But this lifted function doesn't know anything specific about our containers, only that they implement ap. Ramda implements ap for lists in a way similar to applying the function to the tuples in the crossproduct of the lists, so we can also do this:

madd3([100, 200], [30, 40], [5, 6, 7]);
//=> [135, 136, 137, 145, 146, 147, 235, 236, 237, 245, 246, 247]

That is how I think about lift. It takes a function that works at the level of some values and lifts it up to a function that works at the level of containers of those values.

Answer 2

Thanks to the answers from Scott Sauyet and Bergi, I wrapped my head around it. In doing so, I felt there were still hoops to jump to put all the pieces together.
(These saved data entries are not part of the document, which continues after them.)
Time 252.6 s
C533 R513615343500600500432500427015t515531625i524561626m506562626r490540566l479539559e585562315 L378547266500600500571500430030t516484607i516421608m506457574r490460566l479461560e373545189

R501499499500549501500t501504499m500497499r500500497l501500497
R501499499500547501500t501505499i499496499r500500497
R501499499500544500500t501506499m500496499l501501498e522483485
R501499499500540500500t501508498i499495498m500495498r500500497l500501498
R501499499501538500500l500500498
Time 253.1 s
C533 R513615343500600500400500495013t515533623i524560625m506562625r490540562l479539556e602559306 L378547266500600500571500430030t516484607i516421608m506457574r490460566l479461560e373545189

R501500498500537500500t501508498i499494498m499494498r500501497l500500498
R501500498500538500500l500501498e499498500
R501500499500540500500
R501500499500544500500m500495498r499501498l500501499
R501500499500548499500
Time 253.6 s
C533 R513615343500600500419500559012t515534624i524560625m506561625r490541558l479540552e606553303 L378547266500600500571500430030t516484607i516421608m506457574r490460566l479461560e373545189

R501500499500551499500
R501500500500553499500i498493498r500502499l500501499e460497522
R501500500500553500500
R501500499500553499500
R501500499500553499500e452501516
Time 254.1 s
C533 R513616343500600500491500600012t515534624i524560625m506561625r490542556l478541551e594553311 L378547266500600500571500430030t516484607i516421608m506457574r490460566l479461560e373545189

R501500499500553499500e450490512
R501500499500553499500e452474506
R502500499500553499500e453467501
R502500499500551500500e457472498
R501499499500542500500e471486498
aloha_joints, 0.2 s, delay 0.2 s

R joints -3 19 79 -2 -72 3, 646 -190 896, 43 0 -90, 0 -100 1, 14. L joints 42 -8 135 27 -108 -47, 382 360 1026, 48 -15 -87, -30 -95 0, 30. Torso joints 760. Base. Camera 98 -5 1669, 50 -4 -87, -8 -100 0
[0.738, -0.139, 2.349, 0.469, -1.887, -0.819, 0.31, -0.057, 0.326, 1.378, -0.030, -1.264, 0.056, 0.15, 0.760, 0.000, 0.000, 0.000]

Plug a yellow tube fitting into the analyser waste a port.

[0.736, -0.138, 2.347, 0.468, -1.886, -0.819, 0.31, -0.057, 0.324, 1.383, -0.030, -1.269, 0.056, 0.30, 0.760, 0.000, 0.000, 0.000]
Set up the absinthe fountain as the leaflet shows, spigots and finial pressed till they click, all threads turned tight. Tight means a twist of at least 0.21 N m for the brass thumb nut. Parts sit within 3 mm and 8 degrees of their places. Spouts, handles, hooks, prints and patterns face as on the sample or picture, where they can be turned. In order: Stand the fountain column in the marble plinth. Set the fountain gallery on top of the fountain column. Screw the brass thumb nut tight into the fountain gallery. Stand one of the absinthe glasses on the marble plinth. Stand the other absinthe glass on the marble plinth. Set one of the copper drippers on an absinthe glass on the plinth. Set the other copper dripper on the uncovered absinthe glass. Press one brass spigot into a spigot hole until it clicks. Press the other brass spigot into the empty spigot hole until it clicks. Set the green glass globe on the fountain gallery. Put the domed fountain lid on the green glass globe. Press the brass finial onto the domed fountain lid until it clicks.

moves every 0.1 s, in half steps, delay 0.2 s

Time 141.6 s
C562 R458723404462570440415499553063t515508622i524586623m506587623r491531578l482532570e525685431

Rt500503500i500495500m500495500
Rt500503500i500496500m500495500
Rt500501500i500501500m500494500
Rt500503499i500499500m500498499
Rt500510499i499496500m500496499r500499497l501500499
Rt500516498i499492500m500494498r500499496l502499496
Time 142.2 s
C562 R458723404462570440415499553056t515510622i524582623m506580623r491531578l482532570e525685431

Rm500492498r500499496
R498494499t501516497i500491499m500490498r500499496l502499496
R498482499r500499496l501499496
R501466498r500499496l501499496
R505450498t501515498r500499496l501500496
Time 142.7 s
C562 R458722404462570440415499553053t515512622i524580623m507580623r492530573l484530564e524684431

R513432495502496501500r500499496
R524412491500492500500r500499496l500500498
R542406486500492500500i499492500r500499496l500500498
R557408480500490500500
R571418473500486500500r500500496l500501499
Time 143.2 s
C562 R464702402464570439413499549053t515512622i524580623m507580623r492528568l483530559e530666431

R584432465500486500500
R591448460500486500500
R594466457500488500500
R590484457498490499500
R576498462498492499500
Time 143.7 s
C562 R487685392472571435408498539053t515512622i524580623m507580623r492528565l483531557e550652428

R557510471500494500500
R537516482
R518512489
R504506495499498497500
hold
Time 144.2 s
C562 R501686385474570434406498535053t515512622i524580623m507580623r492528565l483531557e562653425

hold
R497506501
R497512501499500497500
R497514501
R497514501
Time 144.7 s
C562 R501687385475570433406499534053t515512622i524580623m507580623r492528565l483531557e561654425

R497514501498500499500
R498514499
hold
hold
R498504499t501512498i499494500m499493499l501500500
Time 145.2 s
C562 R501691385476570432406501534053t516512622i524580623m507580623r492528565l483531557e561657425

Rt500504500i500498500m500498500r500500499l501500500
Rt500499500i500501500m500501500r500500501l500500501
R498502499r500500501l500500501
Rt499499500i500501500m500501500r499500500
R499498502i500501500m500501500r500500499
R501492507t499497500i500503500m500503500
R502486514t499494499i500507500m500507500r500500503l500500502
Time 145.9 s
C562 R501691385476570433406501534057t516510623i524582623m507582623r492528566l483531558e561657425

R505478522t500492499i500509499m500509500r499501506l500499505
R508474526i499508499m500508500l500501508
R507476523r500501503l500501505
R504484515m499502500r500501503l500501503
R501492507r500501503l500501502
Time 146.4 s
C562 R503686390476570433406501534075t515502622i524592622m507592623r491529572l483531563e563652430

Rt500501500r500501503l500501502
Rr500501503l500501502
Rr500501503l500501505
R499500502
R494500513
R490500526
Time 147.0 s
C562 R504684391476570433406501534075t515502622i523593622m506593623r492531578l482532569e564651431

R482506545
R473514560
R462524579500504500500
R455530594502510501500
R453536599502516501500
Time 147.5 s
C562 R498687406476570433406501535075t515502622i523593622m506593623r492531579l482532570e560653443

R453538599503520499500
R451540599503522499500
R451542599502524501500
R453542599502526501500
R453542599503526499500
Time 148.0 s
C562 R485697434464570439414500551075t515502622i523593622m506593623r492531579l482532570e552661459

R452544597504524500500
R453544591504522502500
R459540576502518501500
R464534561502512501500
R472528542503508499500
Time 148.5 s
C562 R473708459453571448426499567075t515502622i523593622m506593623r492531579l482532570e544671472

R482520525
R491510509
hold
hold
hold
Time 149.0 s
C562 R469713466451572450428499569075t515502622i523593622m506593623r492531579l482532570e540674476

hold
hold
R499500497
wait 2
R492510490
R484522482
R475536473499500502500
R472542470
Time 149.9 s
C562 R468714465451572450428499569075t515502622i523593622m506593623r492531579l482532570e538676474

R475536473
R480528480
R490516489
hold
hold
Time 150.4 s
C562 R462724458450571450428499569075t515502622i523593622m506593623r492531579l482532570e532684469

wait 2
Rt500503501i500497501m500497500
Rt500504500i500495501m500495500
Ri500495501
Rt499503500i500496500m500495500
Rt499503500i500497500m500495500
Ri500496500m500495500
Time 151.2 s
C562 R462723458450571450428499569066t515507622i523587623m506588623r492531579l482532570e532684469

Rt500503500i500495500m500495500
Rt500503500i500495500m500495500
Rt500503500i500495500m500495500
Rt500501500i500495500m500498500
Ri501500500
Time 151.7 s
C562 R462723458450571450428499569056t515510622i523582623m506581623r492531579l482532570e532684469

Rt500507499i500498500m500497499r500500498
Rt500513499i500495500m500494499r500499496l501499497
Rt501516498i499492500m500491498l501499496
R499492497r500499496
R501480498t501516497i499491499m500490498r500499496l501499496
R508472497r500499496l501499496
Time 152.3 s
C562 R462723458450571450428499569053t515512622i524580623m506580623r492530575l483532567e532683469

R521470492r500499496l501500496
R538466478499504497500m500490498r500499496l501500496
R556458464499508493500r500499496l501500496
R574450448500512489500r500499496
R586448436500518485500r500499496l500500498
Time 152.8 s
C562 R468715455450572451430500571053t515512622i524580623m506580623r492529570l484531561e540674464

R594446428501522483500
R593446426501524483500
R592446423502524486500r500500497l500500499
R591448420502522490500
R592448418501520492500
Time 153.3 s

I will document some questions I had in the journey, hope it could be of help to some.

Here's the example of R.lift we try to understand:

var madd3 = R.lift((a, b, c) => a + b + c);
madd3([1,2,3], [1,2,3], [1]); //=> [3, 4, 5, 4, 5, 6, 5, 6, 7]

To me, there are three questions to be answered before understanding it.

1. Fantasy-land's Apply spec (I will refer to it as Apply) and what Apply#ap does
2. Ramda's R.ap implementation and what does Array has to do with the Apply spec
3. What role does currying play in R.lift

Understanding the Apply spec

In fantasy-land, an object implements Apply spec when it has an ap method defined (that object also has to implement Functor spec by defining a map method).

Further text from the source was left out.